Jをめぐる冒険BACK NUMBER
結局、鹿島と何が違うのだろうか。
浦和の「勝負強さ」問題はまだ続く。
text by
飯尾篤史Atsushi Iio
photograph byKyodo News
posted2017/09/22 13:00
「力はあるけど勝負弱い」という屈辱的な評価を、浦和レッズは覆すことができるのだろうか。
小笠原の危機感が、チームの雰囲気を締めるのか。
この2年間、矢島は試合経験を積むためにファジアーノ岡山に期限付き移籍していた。そこで目にしたのが、鹿島のOBである岩政のセットプレーの練習ひとつとっても妥協せず、細かく、厳しい姿勢だったという。

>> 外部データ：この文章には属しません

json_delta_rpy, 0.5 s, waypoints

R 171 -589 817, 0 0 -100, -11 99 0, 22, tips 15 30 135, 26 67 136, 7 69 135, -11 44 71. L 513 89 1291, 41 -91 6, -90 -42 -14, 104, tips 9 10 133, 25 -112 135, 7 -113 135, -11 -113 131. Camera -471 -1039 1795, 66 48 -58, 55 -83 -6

「大樹さんの姿を見てきただけに、鹿島もピリピリとした雰囲気の中でやっているのかなって。それは今の浦和にはないもので、セットプレーの練習にしても、ふわっとした感じで終わってしまう。結果論ですけど、こういう試合で鹿島はちゃんと勝つし、浦和は最近鹿島に競り負けているイメージがあるので、やっぱり細かいところから、熱量を持ってしっかりやっていかないといけないと思いましたね」
セットプレーやスローインのマークの仕方など、子どもの頃から何十年もやってきたわけで、それをどこまで細かく、厳しく、突き詰められるか。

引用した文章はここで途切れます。